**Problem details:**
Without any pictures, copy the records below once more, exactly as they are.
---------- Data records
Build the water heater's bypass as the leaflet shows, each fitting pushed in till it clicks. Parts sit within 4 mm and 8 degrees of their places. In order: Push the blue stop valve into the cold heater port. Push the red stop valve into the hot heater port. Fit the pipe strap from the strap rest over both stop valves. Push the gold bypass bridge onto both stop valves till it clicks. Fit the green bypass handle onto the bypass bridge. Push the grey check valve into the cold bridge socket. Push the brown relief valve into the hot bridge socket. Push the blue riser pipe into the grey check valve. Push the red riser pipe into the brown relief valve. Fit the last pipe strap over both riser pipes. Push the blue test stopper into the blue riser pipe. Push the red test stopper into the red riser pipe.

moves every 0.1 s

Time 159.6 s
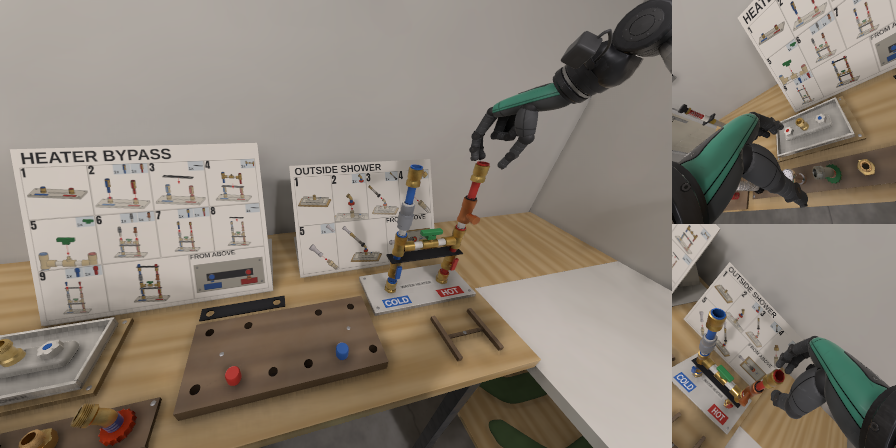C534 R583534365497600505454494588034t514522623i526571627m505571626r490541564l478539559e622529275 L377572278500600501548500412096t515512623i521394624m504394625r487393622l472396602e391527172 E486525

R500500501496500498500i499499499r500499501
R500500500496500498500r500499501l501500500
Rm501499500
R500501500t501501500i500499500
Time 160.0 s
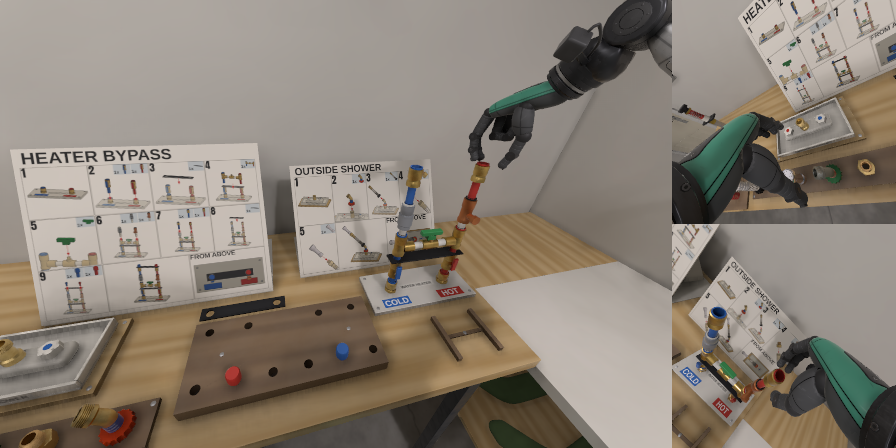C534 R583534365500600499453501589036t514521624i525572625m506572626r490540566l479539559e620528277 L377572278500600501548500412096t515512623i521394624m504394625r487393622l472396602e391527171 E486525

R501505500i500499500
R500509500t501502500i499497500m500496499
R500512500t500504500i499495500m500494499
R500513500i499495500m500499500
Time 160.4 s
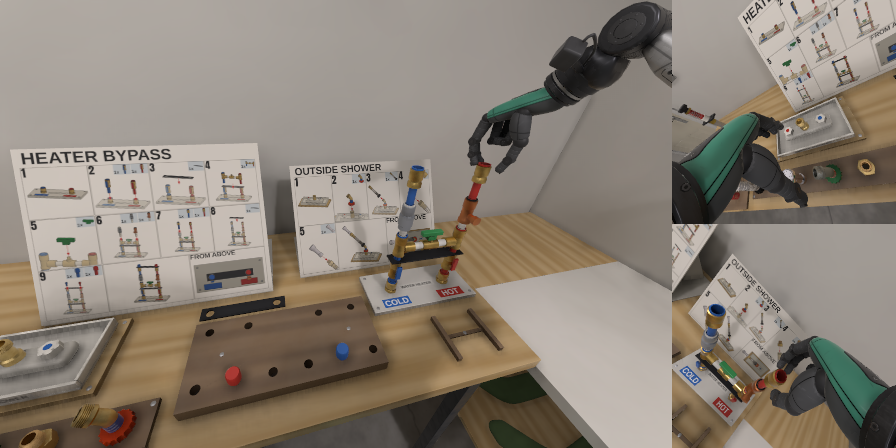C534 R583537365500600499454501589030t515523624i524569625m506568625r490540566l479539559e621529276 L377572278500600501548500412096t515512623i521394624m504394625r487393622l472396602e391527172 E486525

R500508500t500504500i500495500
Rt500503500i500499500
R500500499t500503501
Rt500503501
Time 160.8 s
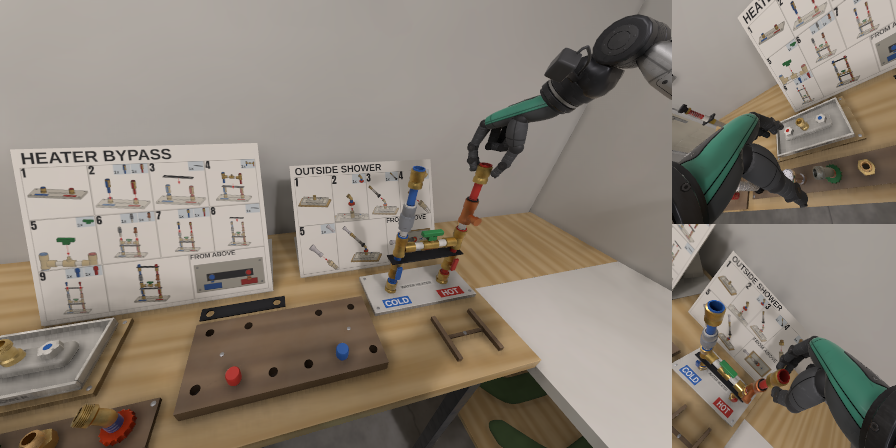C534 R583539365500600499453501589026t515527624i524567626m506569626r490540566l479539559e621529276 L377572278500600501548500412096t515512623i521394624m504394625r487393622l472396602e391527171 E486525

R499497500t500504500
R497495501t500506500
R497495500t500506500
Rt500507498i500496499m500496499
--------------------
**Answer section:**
Build the water heater's bypass as the leaflet shows, each fitting pushed in till it clicks. Parts sit within 4 mm and 8 degrees of their places. In order: Push the blue stop valve into the cold heater port. Push the red stop valve into the hot heater port. Fit the pipe strap from the strap rest over both stop valves. Push the gold bypass bridge onto both stop valves till it clicks. Fit the green bypass handle onto the bypass bridge. Push the grey check valve into the cold bridge socket. Push the brown relief valve into the hot bridge socket. Push the blue riser pipe into the grey check valve. Push the red riser pipe into the brown relief valve. Fit the last pipe strap over both riser pipes. Push the blue test stopper into the blue riser pipe. Push the red test stopper into the red riser pipe.

moves every 0.1 s

Time 159.6 s
C534 R583534365497600505454494588034t514522623i526571627m505571626r490541564l478539559e622529275 L377572278500600501548500412096t515512623i521394624m504394625r487393622l472396602e391527172 E486525

R500500501496500498500i499499499r500499501
R500500500496500498500r500499501l501500500
Rm501499500
R500501500t501501500i500499500
Time 160.0 s
C534 R583534365500600499453501589036t514521624i525572625m506572626r490540566l479539559e620528277 L377572278500600501548500412096t515512623i521394624m504394625r487393622l472396602e391527171 E486525

R501505500i500499500
R500509500t501502500i499497500m500496499
R500512500t500504500i499495500m500494499
R500513500i499495500m500499500
Time 160.4 s
C534 R583537365500600499454501589030t515523624i524569625m506568625r490540566l479539559e621529276 L377572278500600501548500412096t515512623i521394624m504394625r487393622l472396602e391527172 E486525

R500508500t500504500i500495500
Rt500503500i500499500
R500500499t500503501
Rt500503501
Time 160.8 s
C534 R583539365500600499453501589026t515527624i524567626m506569626r490540566l479539559e621529276 L377572278500600501548500412096t515512623i521394624m504394625r487393622l472396602e391527171 E486525

R499497500t500504500
R497495501t500506500
R497495500t500506500
Rt500507498i500496499m500496499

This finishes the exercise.